May 17, 2011 / 2:31 PM / 8 years ago

Emerging nations push for say in next IMF chief

WASHINGTON (Reuters) - Emerging economies challenged Europe’s grip on the leadership of the International Monetary Fund on Tuesday as pressure mounted for the fund’s jailed managing director Dominique Strauss-Kahn to quit.

In a significant move China, which last year become the IMF’s third most powerful member country, called for “fairness, transparency and merit” in the selection of the next IMF boss.

As emerging nations began staking out their positions in the expected leadership battle, Austrian Finance Minister Maria Fekter suggested that Strauss-Kahn resign to avoid damaging the institution.

The world’s fast-growing developing economies have lobbied aggressively for an overhaul at the IMF and have expressed growing frustration at being shut out of the process on who runs the global institution.

A long-standing agreement between the United States and Europe has ensured that a European has always headed the IMF and an American its sister organization, the World Bank.

The arrest of Strauss-Kahn for sexual assault and attempted rape of a hotel maid in New York has set off a round of jostling for position on who could replace him and invigorated emerging market countries in their push for change.

Strauss-Kahn, who was refused bail on Monday and is being held in a New York jail, has denied the charges.

IMF board officials said there was a push by some countries for a speedy resolution to Strauss-Kahn’s future as head of the fund, while others cautioned against judging him too quickly.

China’s Foreign Ministry declined to comment on the charges against Strauss-Kahn, but a spokeswoman, asked about how IMF leaders are chosen, said: “We believe that this should be based on the principles of fairness, transparency and merit.”

It was the first time China has weighed in early and so publicly in the IMF selection debate.

All 10 managing directors to have run the fund since it was created after the World War Two have been Europeans, including four Frenchmen, the most recent of them Strauss-Kahn.

IMF experts and analysts have said that if Strauss-Kahn resigns soon, it may force countries to maintain the status quo and choose a European. Throwing open the process may take longer at a time when the job needs to be quickly filled.

Brazil has been one of the most aggressive emerging economies to call for an end to the status quo. Brazilian Finance Minister Guido Mantega told the IMF’s steering committee last month it was “high time that we make a political breakthrough in departing from the outdated practice.”

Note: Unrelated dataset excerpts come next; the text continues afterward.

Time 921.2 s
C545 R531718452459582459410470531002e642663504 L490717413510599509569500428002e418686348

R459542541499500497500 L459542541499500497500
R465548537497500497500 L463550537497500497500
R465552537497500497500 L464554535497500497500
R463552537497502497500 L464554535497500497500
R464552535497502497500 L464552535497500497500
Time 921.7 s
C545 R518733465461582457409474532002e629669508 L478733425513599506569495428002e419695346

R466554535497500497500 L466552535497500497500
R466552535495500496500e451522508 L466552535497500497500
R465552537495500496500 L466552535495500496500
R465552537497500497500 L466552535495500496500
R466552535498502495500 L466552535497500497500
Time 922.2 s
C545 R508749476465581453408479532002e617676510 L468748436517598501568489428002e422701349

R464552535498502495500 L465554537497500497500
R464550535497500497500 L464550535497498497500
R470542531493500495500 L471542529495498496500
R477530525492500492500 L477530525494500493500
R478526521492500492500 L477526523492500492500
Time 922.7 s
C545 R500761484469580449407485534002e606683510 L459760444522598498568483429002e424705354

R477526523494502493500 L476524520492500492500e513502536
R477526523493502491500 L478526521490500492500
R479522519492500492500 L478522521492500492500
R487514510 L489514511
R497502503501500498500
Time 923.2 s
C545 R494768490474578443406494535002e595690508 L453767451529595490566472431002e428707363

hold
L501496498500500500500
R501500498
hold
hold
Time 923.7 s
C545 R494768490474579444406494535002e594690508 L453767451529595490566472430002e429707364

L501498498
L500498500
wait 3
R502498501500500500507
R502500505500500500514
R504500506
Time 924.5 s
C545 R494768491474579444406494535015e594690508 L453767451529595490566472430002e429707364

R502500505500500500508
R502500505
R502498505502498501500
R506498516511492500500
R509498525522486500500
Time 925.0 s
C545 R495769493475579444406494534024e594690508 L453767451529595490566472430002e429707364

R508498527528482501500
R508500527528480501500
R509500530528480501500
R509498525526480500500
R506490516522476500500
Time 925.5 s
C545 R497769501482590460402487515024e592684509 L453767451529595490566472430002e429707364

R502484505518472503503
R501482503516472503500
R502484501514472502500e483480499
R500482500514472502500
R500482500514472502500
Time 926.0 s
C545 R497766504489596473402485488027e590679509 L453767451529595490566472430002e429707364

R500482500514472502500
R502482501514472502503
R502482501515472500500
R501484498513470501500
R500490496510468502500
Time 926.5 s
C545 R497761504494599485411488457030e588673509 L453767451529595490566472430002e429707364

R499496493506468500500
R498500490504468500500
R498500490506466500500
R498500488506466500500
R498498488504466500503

A senior Brazilian government official told Reuters Brazilwants the IMF’s next chief to come from a large emerging market country, but acknowledged Europe was likely to keep the job.

“We believe India and Brazil would be good options,” the official said, speaking on condition of anonymity. “But we also believe that Europe is likely to keep its deep stranglehold on the position, and so we’re not planning to push very hard on this issue for now.”

German Chancellor Angela Merkel said on Monday that it was not yet time to discuss succession, but there was a good case for a European to occupy the job.

Asked at a European finance ministers’ meeting in Brussels whether Strauss-Kahn should resign, Austria’s Fekter said: “Given the situation, that bail has been denied, he has to consider that he would otherwise do damage to the institution.”

Spain’s Economy Minister Elena Salgado said it was up to Strauss-Kahn to make up his own mind, adding: “My solidarity first and foremost is with the woman who suffered the attack, if that was what happened.”

The United States, the IMF’s largest and most influential shareholder, has yet to comment on the selection process since Strauss-Kahn arrest, but it has made a strong case in recent years for emerging markets to have a greater say in the IMF.

In April 2009 at a meeting of the Group of 20 in London, the world’s major economies agreed “that the heads and senior leadership of the international financial institutions should be appointed through an open, transparent, and merit-based selection process.”

Strauss-Kahn has been deeply involved in talks over European Union and IMF bailouts for debt-strapped countries.

But another of his signature achievements has been reforming the IMF’s voting structure to give emerging market economies more power.

The IMF has named the fund’s deputy, John Lipsky, as acting managing director. Lipsky announced last week, however, that he was stepping down when his term expires in August, adding to pressure on the IMF to quickly resolve the leadership issue.

French Finance Minister Christine Lagarde has emerged as a front-runner for the IMF job, but her nationality may count against her. A French citizen has run the IMF for 26 out of the past 33 years and the embarrassment over the Strauss-Kahn affair may make it hard for Paris to make a credible case.

In Washington’s inner circles, former Turkish Finance Minister Kemal Dervis, who now runs an economic program at the Brookings Institution, is a leading name. Turkey’s status as a large emerging market within the European continent could ease concerns by developing nations that feel shut out of the selection process.

Other possibilities are Agustin Carstens, governor of Mexico’s central bank, and Montek Singh Ahluwlia, an economic adviser to Indian Prime Minister Manmohan Singh, as well as South Africa’s former Economy Minister Trevor Manuel.